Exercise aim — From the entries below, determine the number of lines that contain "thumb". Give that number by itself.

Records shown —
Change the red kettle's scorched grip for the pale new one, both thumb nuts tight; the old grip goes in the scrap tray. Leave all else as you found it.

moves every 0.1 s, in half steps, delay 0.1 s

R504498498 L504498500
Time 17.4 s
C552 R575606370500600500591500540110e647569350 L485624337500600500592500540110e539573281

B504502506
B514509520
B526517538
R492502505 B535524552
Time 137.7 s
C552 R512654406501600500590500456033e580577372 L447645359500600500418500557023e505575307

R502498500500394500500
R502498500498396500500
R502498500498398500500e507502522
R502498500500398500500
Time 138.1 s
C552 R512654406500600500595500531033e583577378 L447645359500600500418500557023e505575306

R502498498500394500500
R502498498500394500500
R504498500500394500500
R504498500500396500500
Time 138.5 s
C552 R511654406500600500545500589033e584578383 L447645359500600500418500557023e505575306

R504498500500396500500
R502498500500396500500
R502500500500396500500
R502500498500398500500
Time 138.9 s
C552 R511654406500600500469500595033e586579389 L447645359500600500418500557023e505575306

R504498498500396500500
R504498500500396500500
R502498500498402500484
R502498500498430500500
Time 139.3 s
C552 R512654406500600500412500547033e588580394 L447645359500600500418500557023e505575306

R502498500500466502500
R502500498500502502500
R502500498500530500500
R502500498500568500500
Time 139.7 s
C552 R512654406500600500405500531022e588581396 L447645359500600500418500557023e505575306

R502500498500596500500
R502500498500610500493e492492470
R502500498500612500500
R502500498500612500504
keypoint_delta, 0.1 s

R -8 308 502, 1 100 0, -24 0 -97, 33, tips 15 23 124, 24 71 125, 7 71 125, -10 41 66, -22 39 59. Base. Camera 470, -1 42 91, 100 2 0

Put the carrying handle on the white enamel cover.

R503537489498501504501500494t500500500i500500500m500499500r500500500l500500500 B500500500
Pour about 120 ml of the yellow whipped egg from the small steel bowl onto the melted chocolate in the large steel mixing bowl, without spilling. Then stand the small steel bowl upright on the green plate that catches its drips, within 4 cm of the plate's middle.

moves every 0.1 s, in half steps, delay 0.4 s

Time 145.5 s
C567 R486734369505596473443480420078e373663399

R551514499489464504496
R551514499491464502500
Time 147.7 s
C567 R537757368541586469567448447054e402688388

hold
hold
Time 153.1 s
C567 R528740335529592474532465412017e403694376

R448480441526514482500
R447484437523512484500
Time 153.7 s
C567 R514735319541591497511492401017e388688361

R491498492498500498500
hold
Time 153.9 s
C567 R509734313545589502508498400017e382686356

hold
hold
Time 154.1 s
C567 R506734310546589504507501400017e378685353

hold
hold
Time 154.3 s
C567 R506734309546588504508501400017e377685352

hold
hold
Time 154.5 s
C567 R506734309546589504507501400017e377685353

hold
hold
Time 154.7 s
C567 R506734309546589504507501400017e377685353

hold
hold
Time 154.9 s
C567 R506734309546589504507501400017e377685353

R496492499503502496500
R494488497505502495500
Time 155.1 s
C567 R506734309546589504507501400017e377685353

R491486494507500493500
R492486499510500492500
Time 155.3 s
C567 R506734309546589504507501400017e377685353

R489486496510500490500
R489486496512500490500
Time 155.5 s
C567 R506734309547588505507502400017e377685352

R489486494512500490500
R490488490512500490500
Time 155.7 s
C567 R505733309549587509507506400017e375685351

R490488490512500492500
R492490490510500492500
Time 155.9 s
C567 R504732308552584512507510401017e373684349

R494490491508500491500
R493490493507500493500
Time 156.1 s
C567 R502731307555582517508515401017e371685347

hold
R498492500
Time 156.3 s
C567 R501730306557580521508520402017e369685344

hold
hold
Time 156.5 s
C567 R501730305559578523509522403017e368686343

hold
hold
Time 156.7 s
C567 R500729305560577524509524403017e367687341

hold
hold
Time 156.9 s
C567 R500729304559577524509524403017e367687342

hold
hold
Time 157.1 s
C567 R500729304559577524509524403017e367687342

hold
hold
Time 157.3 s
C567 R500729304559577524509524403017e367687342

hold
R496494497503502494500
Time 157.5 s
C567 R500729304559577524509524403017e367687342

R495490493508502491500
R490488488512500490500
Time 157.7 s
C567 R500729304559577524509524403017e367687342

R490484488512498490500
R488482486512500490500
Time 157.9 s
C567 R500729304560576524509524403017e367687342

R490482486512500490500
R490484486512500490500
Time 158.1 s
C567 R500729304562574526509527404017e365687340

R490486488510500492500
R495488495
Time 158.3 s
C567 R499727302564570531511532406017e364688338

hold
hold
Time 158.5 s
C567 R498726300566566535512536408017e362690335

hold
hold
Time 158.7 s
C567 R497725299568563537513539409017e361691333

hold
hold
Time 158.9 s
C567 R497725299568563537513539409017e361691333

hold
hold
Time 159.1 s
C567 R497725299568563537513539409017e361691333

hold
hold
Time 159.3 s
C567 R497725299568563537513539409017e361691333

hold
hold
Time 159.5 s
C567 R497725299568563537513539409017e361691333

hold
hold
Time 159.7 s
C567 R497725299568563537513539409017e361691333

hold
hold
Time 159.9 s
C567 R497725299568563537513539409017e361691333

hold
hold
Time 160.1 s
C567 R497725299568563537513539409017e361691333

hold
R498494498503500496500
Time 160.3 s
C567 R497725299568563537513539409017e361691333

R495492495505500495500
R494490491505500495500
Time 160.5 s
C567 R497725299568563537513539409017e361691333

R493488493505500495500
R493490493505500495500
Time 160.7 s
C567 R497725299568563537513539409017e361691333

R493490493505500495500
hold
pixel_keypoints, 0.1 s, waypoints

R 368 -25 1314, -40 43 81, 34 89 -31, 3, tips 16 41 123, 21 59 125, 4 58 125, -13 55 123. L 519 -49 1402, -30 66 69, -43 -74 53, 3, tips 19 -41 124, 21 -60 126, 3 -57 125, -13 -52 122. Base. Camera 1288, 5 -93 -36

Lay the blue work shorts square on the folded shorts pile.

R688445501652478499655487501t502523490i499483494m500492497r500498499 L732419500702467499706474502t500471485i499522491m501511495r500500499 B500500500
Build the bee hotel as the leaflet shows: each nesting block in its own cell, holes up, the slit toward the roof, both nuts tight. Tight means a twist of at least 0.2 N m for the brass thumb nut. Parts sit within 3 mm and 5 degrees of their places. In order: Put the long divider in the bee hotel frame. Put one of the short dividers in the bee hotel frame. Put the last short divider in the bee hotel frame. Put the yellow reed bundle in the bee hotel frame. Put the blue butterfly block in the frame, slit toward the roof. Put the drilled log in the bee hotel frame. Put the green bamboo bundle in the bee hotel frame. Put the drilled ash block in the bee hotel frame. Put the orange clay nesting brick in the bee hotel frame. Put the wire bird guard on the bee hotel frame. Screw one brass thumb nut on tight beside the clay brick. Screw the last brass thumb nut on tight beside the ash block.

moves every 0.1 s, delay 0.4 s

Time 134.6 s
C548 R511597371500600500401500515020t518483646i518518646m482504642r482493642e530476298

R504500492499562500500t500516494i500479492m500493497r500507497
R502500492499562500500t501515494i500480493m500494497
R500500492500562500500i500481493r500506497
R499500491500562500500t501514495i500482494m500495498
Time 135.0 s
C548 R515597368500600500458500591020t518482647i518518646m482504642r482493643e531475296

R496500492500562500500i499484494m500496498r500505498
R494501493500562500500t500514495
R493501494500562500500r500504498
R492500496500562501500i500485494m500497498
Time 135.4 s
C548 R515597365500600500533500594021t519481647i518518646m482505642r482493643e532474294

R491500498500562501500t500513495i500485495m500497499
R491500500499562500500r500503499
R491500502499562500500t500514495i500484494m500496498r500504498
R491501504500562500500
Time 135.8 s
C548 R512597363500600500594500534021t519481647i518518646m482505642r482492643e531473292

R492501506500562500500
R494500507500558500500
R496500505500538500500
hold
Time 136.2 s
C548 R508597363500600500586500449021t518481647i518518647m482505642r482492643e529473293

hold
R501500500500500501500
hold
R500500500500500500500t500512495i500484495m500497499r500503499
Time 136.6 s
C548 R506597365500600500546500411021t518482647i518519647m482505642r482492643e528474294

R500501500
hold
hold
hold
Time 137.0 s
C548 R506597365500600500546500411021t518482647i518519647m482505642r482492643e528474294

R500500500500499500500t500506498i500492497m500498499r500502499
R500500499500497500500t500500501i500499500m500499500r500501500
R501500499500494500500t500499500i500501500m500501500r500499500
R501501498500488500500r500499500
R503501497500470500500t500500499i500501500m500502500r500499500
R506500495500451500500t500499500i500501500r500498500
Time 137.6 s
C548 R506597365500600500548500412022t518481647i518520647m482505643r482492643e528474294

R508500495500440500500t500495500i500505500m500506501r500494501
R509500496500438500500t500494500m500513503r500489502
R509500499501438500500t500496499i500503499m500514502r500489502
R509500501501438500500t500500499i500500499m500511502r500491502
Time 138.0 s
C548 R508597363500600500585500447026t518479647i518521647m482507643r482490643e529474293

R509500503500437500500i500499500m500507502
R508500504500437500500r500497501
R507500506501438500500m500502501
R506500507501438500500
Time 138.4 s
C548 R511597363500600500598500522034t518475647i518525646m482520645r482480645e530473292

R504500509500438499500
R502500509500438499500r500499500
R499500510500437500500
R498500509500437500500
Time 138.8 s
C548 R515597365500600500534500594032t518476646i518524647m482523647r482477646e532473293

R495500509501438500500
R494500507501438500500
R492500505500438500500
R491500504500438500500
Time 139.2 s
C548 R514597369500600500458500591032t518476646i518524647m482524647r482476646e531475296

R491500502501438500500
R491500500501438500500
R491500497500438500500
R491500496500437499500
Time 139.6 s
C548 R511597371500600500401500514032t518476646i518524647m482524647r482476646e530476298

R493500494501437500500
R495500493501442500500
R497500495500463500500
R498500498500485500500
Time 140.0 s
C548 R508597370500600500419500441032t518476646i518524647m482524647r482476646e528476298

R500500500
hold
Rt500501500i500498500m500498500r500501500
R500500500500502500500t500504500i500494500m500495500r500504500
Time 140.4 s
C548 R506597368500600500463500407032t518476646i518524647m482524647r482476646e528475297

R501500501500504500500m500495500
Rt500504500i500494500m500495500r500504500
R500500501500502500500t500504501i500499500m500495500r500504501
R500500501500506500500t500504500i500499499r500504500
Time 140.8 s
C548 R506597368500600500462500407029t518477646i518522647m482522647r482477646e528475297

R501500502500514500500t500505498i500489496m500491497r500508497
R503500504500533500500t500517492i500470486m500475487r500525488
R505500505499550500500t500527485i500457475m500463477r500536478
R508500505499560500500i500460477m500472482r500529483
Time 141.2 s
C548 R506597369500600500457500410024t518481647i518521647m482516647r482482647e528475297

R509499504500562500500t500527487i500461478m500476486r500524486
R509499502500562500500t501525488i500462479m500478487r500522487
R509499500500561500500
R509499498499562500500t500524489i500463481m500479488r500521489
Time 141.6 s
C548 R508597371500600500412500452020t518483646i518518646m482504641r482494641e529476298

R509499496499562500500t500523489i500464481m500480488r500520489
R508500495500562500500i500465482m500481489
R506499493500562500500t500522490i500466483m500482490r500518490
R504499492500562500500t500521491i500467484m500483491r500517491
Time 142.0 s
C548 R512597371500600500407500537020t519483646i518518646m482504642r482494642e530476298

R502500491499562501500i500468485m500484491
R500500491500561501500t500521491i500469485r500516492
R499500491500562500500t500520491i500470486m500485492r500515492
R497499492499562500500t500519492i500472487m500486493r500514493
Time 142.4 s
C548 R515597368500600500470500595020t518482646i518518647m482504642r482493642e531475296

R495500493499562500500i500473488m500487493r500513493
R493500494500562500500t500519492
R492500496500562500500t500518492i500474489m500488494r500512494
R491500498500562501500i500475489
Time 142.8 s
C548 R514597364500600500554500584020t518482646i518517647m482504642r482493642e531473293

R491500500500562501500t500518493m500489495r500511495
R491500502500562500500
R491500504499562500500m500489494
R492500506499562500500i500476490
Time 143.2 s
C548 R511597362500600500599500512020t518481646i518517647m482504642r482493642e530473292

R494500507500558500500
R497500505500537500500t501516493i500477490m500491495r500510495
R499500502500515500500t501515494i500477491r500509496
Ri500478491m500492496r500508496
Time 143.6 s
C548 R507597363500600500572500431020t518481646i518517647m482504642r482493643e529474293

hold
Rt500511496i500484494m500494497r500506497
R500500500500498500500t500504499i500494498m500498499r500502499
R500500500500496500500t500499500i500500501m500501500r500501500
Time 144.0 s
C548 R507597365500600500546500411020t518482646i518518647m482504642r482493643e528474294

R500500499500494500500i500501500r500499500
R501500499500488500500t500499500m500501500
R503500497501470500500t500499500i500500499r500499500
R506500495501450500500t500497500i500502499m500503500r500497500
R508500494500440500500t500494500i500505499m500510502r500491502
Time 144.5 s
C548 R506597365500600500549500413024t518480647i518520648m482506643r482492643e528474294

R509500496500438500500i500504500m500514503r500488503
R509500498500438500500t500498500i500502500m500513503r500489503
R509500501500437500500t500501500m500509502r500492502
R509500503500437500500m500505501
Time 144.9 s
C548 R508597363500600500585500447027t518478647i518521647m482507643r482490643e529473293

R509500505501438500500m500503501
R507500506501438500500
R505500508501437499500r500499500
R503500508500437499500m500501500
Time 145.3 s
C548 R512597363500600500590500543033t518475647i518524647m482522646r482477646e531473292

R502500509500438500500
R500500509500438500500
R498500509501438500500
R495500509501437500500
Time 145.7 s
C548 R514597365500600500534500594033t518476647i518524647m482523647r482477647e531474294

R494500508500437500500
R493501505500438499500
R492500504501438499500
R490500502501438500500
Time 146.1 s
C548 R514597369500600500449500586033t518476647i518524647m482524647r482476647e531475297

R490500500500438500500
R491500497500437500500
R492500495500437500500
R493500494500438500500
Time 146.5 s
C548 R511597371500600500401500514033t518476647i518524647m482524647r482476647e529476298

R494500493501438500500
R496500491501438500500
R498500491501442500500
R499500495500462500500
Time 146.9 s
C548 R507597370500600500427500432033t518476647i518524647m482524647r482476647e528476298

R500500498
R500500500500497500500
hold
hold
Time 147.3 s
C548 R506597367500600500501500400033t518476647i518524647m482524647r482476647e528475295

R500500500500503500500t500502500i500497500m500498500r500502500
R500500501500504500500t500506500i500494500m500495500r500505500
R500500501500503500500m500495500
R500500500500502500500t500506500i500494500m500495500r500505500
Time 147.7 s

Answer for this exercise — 2